Soundtracking the future Berliner and hardcore-industrial pioneer Alec Empire (Atari Teenage Riot) shares his thoughts on scoring the not-so-faraway German dystopia of Tarek Ehlail’s politically charged sci-fi film Volt.
“Tarek finished the film in October 2015, and it was while he was editing the movie that the refugee crisis was really blowing up, and society was starting to sink deeper into this reactionary nightmare. He contacted me a few months later and told me he needed a soundtrack ready in six weeks for the Munich International Film Festival. It fit perfectly because at the time, I was thinking a lot about something to say on the topic. The creative scene has been largely quiet. There’s so much tension, and a lot of bullshit is being repeated online over and over again. It’s all adding fuel to a fire we don’t need.

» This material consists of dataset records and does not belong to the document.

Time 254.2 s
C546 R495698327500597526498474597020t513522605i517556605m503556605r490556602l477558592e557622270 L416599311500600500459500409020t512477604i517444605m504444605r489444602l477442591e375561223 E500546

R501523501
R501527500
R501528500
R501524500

I was influenced by John Carpenter soundtracks like Halloween. It really showed how electronic music could be used to great effect in films. I wanted to illustrate the clash of the film’s two conflicting worlds – the police state and the anarchical refugee transit zone. So I thought, let’s take some cold Berlin techno and combine it with the darkness of Wagner; that’s the sound of the police! For the scenes in the refugee zone, I was inspired by early 1970s jazz, when Miles Davis and all those others started playing around with synthesizers – even though the soundtrack doesn’t really sound like jazz.

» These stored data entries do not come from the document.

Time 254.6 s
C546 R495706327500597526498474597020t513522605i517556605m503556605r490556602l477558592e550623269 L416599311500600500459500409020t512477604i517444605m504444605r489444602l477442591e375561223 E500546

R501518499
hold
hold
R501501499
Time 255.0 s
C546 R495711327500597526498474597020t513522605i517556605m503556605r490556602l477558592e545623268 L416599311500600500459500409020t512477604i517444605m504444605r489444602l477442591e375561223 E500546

I don’t know whether Volt can still be called science fiction. Maybe we live in a time where showing a new gadget is not even important for sci-fi anymore. It’s much more interesting to ask what happens if we move further into a certain direction. We’re already hearing certain people talk about opening transit zones!”
Alec Empire’s original soundtrack to Volt (in theatres Feb 2) will be released on Feb 3 via Dependent Records.